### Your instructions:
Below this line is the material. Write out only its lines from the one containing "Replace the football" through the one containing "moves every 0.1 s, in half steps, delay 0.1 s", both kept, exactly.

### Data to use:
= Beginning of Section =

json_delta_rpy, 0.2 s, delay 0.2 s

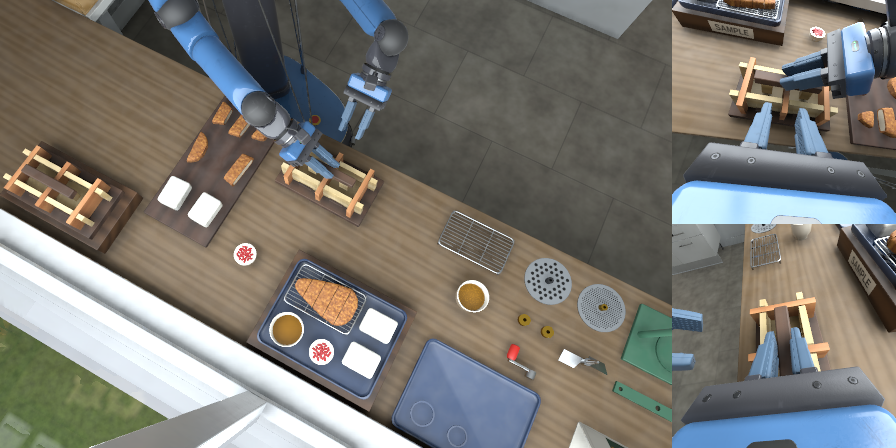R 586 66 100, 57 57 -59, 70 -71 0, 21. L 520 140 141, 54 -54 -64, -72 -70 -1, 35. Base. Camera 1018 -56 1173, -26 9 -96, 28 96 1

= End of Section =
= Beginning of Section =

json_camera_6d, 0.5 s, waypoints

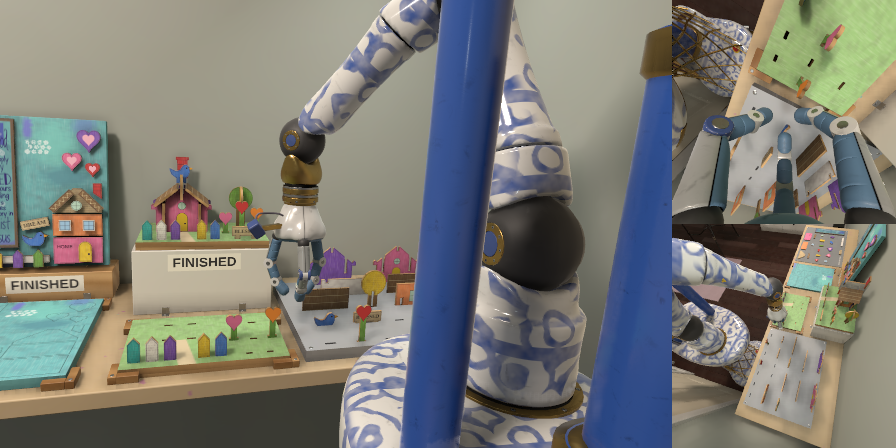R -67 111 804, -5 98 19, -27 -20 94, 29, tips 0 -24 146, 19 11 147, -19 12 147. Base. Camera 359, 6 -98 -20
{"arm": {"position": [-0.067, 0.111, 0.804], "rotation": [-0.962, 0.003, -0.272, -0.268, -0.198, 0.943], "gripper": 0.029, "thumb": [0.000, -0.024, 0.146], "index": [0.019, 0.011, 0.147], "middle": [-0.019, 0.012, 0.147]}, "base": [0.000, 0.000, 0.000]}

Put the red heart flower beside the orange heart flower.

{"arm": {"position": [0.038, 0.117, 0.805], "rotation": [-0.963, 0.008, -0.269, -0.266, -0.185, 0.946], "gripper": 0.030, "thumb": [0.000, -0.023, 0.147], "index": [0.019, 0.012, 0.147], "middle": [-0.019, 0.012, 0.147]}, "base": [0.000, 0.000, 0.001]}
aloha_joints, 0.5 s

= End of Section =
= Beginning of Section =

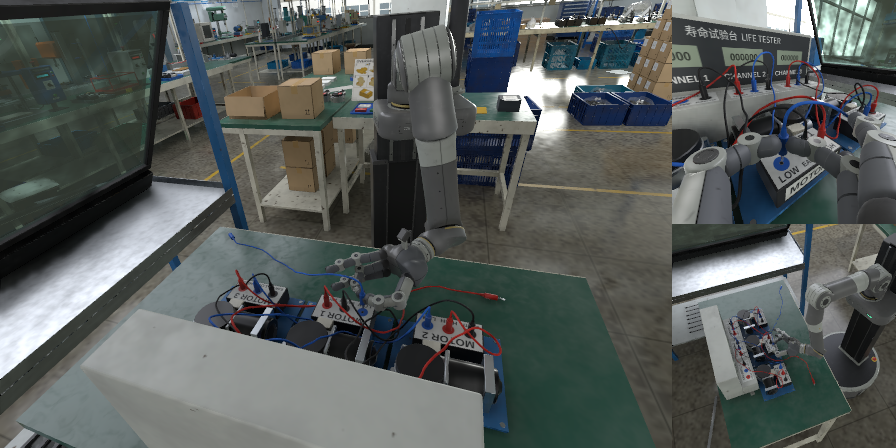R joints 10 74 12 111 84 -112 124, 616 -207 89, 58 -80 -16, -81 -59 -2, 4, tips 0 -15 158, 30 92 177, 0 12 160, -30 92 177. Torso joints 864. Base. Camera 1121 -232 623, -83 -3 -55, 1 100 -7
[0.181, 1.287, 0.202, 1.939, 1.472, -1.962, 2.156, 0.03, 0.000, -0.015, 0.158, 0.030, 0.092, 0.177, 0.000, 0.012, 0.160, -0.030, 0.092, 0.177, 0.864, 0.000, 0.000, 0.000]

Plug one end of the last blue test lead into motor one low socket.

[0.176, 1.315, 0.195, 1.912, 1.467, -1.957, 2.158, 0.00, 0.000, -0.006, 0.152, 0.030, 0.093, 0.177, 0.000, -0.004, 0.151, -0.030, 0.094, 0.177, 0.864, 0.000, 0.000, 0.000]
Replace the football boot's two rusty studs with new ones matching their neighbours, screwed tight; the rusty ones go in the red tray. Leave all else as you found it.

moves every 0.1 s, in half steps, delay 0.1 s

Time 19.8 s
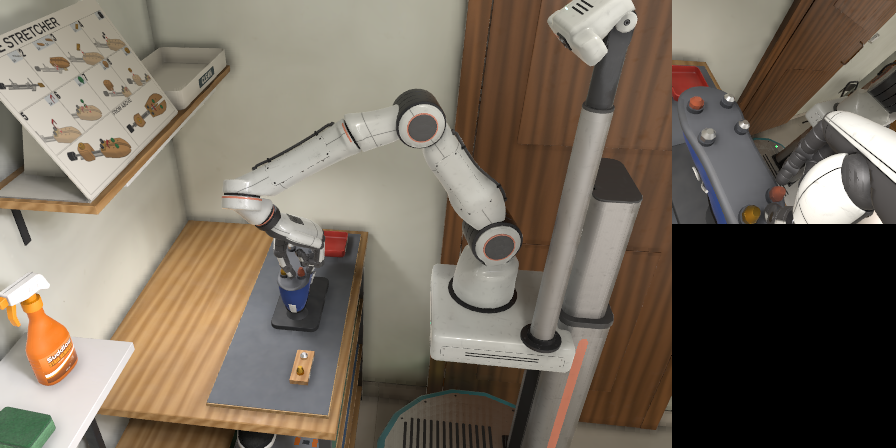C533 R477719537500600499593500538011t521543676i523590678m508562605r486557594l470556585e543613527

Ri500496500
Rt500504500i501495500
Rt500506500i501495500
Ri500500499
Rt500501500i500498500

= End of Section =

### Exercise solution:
Replace the football boot's two rusty studs with new ones matching their neighbours, screwed tight; the rusty ones go in the red tray. Leave all else as you found it.

moves every 0.1 s, in half steps, delay 0.1 s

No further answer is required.